When we talk about small business in our community, what we usually mean is independent boutique business.  We like the convenience of national brands and want them closeby. But we treasure the indies. Thriving independent small business ranks among our community values, right alongside diversity, schools, housing, green space, transportation and affordability.  Convenient commercial districts are an amenity for our residents. It’s the Independent small business that adds community character.

If “small business is hard,” then “independent small business” is herculean.  All risk is absorbed by one store, product, restaurant or service. The owner typically mitigates risk by being involved in all aspects of the operation.  Capricious customers, changing economies and disrupted industries call for constant nimbleness, investment and creativity if the business is to withstand multiple economic cycles.

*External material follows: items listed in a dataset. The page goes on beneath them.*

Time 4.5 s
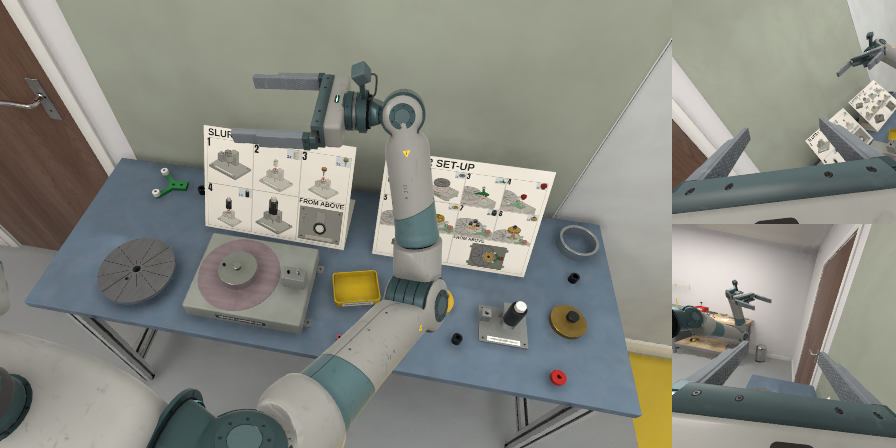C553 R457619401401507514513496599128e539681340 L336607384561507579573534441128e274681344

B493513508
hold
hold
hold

Sometimes the owner embodies the business so much so that s/he becomes inseparable from it.  The business reflects the uniqueness of the owner. We come to know and love the business as the person and the person as the business.  This is not always a sustainable or even a profitable model – but this is our romanticized version of what small independent business should be.   These owners are our local heroes: true independents who become legends; legends not measured by profit but by character and perseverance.

Godspeed to our fallen hero, surely on route to Valhalla accompanied by the valkyries sent to claim her.  May Val’s independent spirit prevail.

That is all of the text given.